This is doable without any shell shenanigans by setting all the diffy options globally (along with some autocommands, because vim gets angry if you try to diff more than 8 files at once)
vim -c 'windo set diff scrollbind cursorbind scrollopt+=hor nowrap foldmethod=diff foldcolumn=2 | au BufWinEnter * setlocal diff | au BufWinLeave * setlocal nodiff' -O2 your filenames here
This will open all your files in buffers, and vertically split vim into two windows (use -o2
if you want horizontal), and always be in diff mode, even if you switch between buffers or open new files.

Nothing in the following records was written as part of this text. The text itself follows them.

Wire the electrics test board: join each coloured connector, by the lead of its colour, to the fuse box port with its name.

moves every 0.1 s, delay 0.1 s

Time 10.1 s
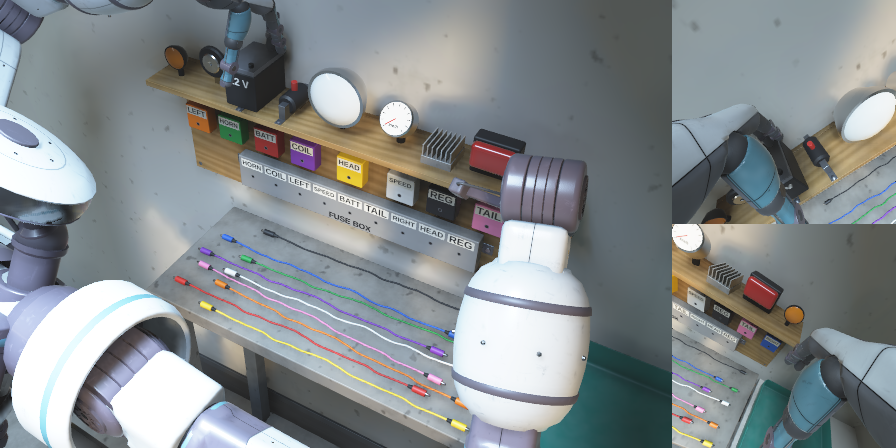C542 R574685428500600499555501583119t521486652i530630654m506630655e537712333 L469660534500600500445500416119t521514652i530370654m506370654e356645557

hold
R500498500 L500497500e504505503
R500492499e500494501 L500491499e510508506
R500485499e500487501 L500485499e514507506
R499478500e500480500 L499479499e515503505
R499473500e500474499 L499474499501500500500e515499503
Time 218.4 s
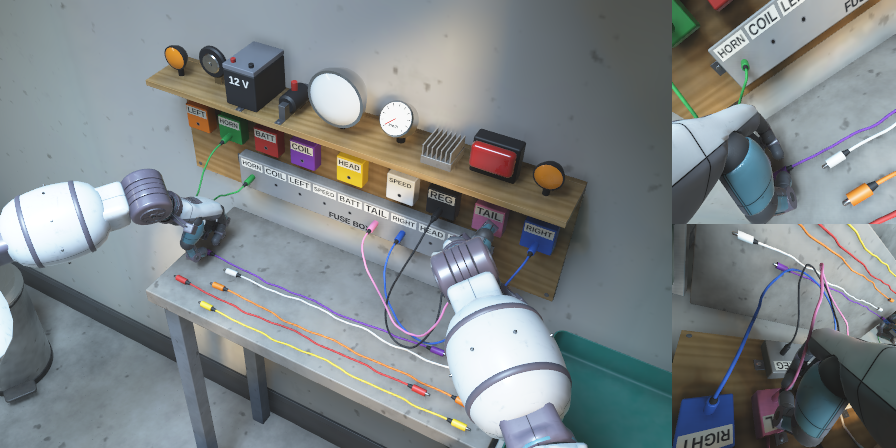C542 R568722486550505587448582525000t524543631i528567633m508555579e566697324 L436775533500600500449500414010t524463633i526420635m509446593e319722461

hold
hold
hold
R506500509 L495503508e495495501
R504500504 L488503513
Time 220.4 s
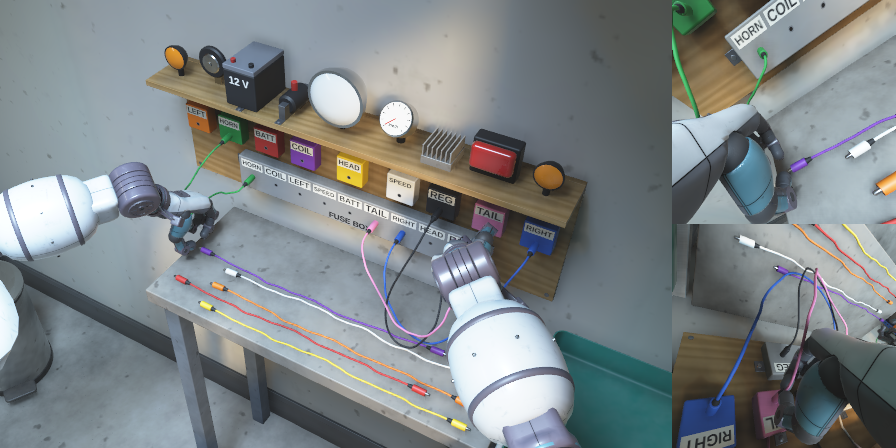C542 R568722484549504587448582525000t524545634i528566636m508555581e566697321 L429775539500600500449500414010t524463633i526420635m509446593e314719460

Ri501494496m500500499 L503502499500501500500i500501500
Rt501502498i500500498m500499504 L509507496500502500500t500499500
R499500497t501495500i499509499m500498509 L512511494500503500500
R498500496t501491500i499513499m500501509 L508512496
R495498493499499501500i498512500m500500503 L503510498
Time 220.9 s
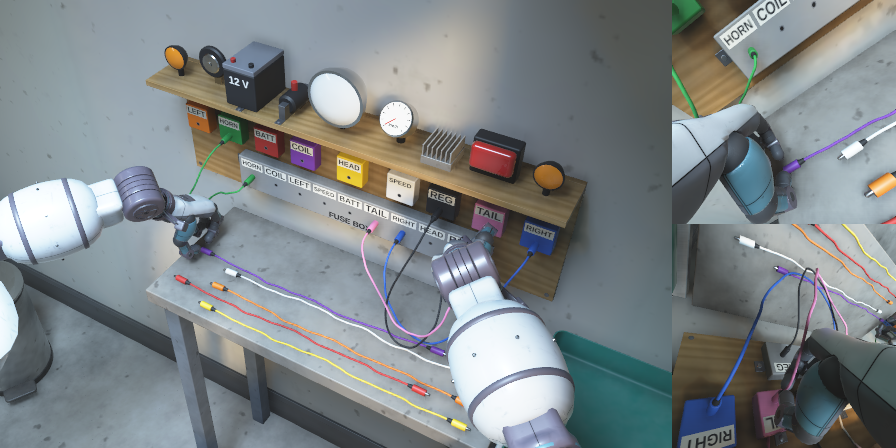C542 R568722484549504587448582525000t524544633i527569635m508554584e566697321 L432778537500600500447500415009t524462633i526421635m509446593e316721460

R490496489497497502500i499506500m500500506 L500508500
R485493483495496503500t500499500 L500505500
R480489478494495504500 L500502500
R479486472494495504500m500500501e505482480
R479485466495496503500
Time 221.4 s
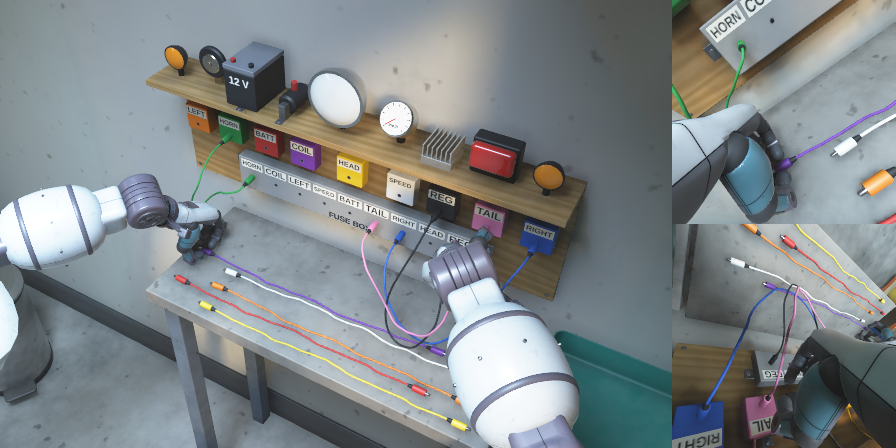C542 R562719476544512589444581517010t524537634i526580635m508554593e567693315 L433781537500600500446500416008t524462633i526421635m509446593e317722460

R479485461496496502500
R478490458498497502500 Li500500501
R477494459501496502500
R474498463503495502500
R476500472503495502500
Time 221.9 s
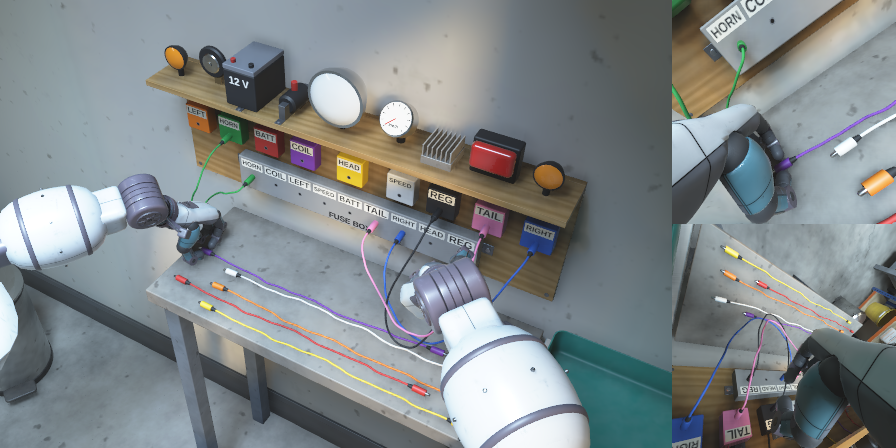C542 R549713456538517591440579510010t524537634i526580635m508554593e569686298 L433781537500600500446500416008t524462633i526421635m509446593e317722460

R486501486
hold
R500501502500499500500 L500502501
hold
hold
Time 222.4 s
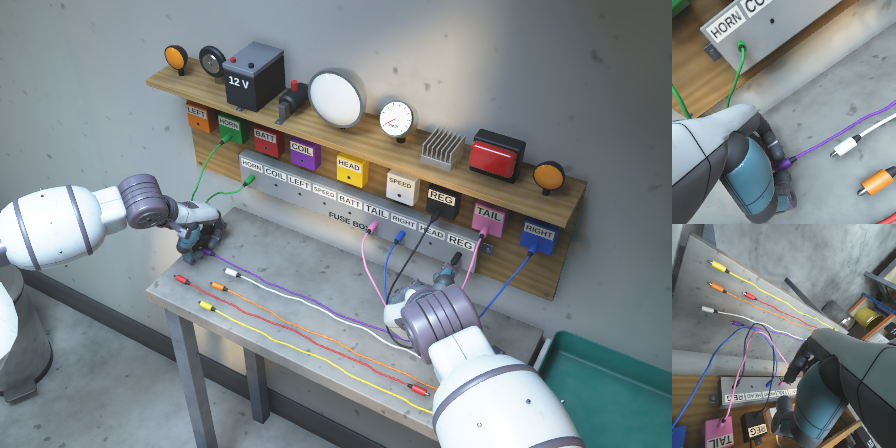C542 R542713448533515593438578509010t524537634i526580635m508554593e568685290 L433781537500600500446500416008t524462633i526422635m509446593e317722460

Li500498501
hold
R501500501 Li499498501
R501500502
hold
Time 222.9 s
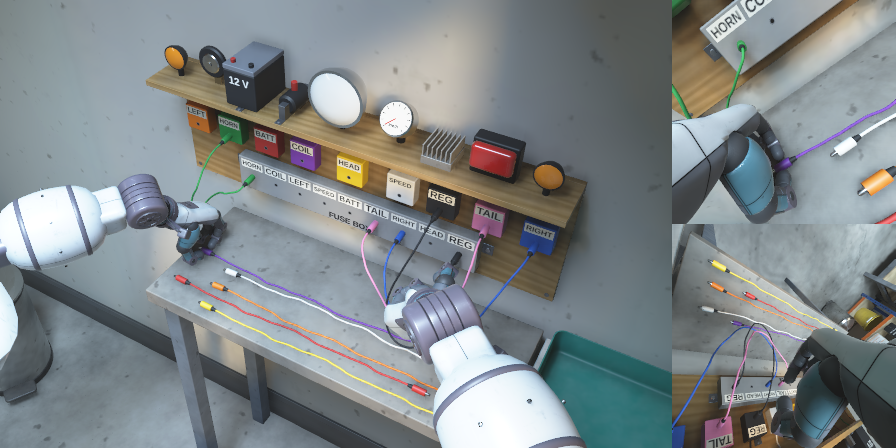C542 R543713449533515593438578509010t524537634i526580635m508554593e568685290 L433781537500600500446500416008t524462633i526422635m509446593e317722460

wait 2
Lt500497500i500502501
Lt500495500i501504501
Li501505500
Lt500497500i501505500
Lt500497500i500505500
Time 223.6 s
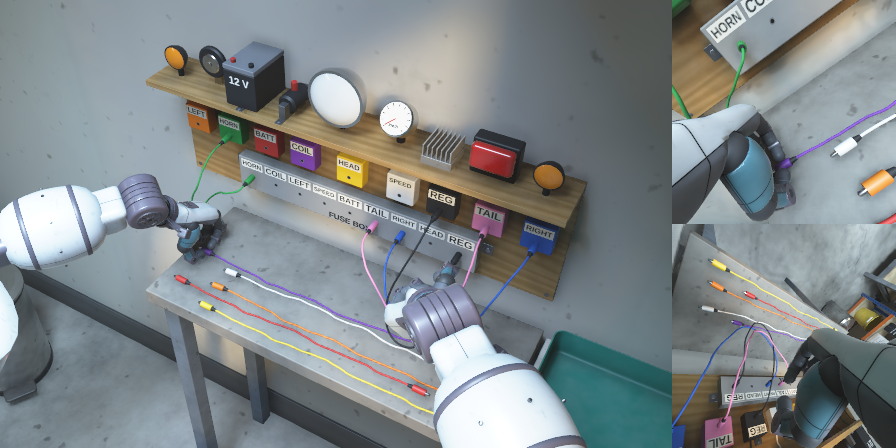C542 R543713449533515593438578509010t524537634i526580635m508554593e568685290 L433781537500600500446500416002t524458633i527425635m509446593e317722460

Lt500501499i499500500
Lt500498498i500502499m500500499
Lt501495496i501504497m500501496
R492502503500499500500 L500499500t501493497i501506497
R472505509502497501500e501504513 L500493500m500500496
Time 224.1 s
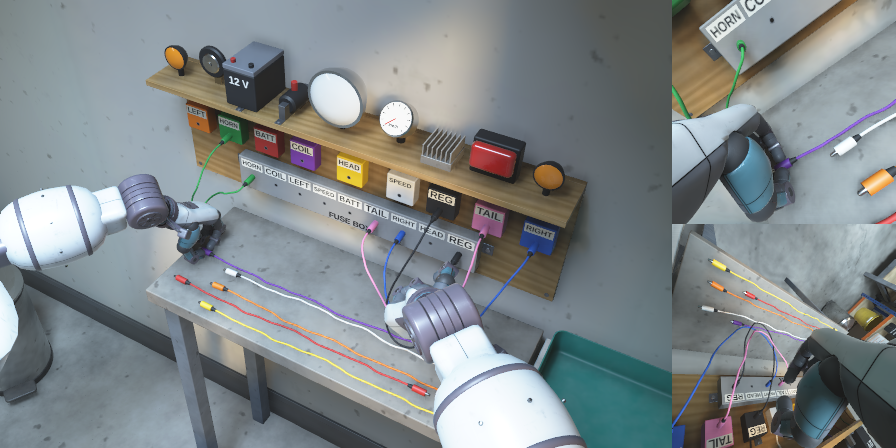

If you're merging all your files together into one super-file, then using :bn
will be fine for getting around.
If you're merging pairs of files, then you'll want some variation of :windo bn N
, where N depends on how you listed your files:
- For
A1 A2 B1 B2 C1 C2
, :windo bn 2
will do the right thing
- For
A1 B1 C1 A2 B2 C2
, you'll need to initially go to the A2
buffer, and then :windo bn 1
will do the right thing
I pulled the settings from the help file:
In each of the edited files these options are set:
'diff' on
'scrollbind' on
'cursorbind' on
'scrollopt' includes "hor"
'wrap' off
'foldmethod' "diff"
'foldcolumn' value from 'diffopt', default is 2
These options are set local to the window. When editing another file they are reset to the global value.
And only discovered the need for the autocommand nonsense empirically.